Hibernate and Microsoft SQL Server Index
Today we will intercept the interaction of Hibernate and SQL Server Index. We will see How actually hibernate queries stored in database.

In the following example we have table user_master. It has column user_name with datatype varchar(100). We will create an Index on column user_name and test it against Hibernate.

Step 1: Create an Index on column user_name.
Note: Index will be used only when table holds huge number of records minimum 1500-2000 records.
CREATE NONCLUSTERED INDEX [IXNc_user_master__user_name] ON [dbo].[user_master] 
(
 [user_name] ASC
)WITH (PAD_INDEX  = ON, FILLFACTOR = 80)

Step 2: Executing simple select query in SQL Server Studio.
/* Press Ctrl + M or enable execution plan in SQL Studio. */
/* After execution of query you can see the execution plan, that shows Index Seek(Search in index) of 'IXNc_user_master__user_name' */
SELECT * FROM user_master WHERE user_name = 'vicky_thakor'

Step 3: We will verify that index used for seek (search) or scan. Seek cost is very low but scan cost lot more than regular. Execute following query that shows SEEK and SCAN count on Index and save/remember the details for reference. (*Change database name and table name.)
SELECT DISTINCT OBJECT_NAME(sis.OBJECT_ID) TableName,
  si.name AS IndexName, sc.Name AS ColumnName, sic.Index_ID, sis.user_seeks, sis.user_scans, sis.user_lookups, sis.user_updates
FROM sys.dm_db_index_usage_stats sis
INNER JOIN sys.indexes si 
 ON sis.OBJECT_ID = si.OBJECT_ID AND sis.Index_ID = si.Index_ID
INNER JOIN sys.index_columns sic 
 ON sis.OBJECT_ID = sic.OBJECT_ID AND sic.Index_ID = si.Index_ID
INNER JOIN sys.columns sc 
 ON sis.OBJECT_ID = sc.OBJECT_ID AND sic.Column_ID = sc.Column_ID
WHERE sis.Database_ID = DB_ID('database_name') AND sis.OBJECT_ID = OBJECT_ID('user_master');

Step 4: Now clear all available Prepared Statements from SQL Server cache.
DBCC FREEPROCCACHE
DBCC DROPCLEANBUFFERS

Step 5: Execute same query using Hibernate Criteria
Criteria criteria = session.createCriteria(User.class);
criteria.add(Restrictions.eq("Username", "vicky_thakor"));        
criteria.list();

Step 6: Execute following query to check what query Hibernate generated to fetch the data.
SELECT usecounts, text 
FROM sys.dm_exec_cached_plans
CROSS APPLY sys.dm_exec_sql_text(plan_handle)
WHERE cacheobjtype != 'Parse Tree'

/* Hibernate generated following query */
(@P0 nvarchar(4000))select this_.uid as uid0_0_, this_.Firstname as Firstname0_0_, this_.Lastname as Lastname0_0_, this_.user_name as user4_0_0_ from user_master this_ where this_.user_name= @P0

Hibernate and Microsoft SQL Server database indices

Important: We have column user_name with datatype varchar but hibernate fetching data using nvarchar datatype.

Step 7: Execute Step 3 to check index is used with SEEK or SCAN. You will find that index is scanned and that cost a lot.


Cross-check
Lets check how database act with different datatype for index.
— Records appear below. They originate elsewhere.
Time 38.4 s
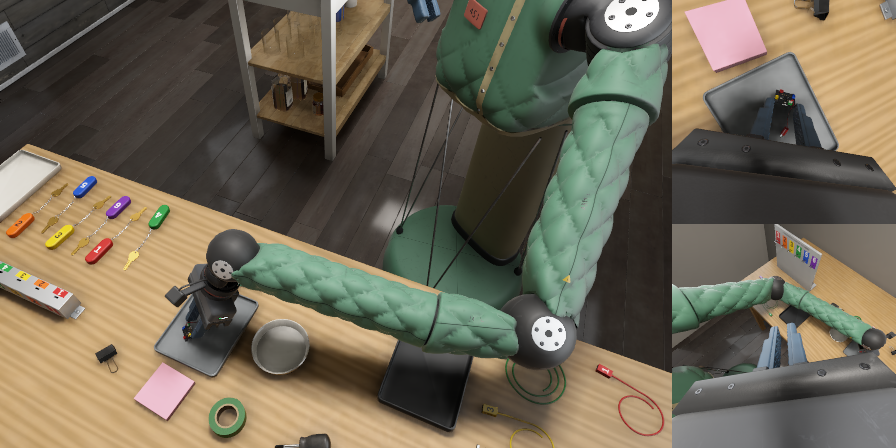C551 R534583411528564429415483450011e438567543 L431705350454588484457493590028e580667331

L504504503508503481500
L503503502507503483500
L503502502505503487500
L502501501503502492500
You are requested to turn on execution plan setting in Microsoft SQL Server [Read more: Execution Plan in MSSQL Server]. We will use Prepared Statement at database level with both datatype.
/* Execute following query which leads to Index Scan (Check attached image) */
EXECUTE sp_executesql
@statement = N'SELECT * FROM user_master WHERE user_name = @P0',
@parameters = N'@P0 nvarchar(4000)',
@P0 = 'vicky_thakor'

/* Execute following query which leads to Index Seek (Check attached image) */
EXECUTE sp_executesql
@statement = N'SELECT * FROM user_master WHERE user_name = @P0',
@parameters = N'@P0 varchar(4000)',
@P0 = 'vicky_thakor'

Hibernate and Microsoft SQL Server database indices

Issue
Hibernate used nvarchar to support Unicode characters and we have column with varchar datatype. Database always upgrade lower datatype to higher datatype to eliminate data lose. Datatype conversion leads to index scan rather index seek.


Solution

You are suggested to change your datatype from varchar to nvarchar. If you are not interested in datatype change I have another solution for it.
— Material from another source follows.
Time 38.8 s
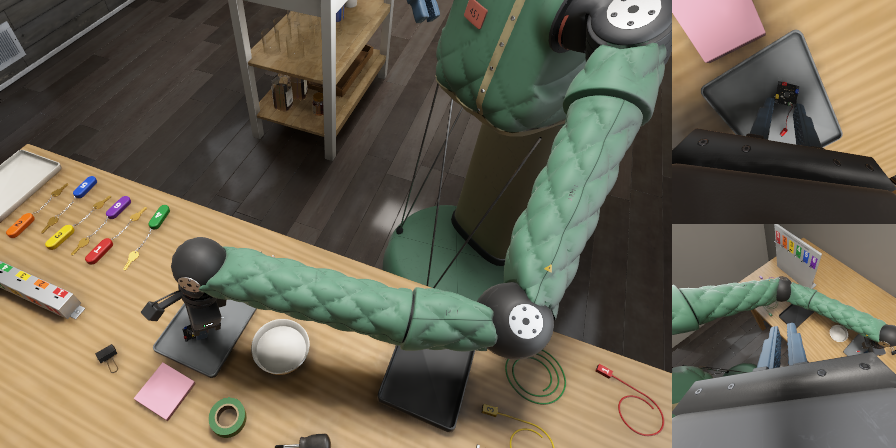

Add parameter called sendStringParametersAsUnicode in your connection string. It will force hibernate to use varchar instead nvarchar.
<property name="hibernate.connection.url">jdbc:jtds:sqlserver://127.0.0.1:1433/javaQuery;sendStringParametersAsUnicode=false</property>

Conclusion
Its not only the hibernate use nvarchar, You should check all other framework you are working with. Indexes are meant to increase the performance but this intermediate framework and poor database knowledge leads to low performance of application.  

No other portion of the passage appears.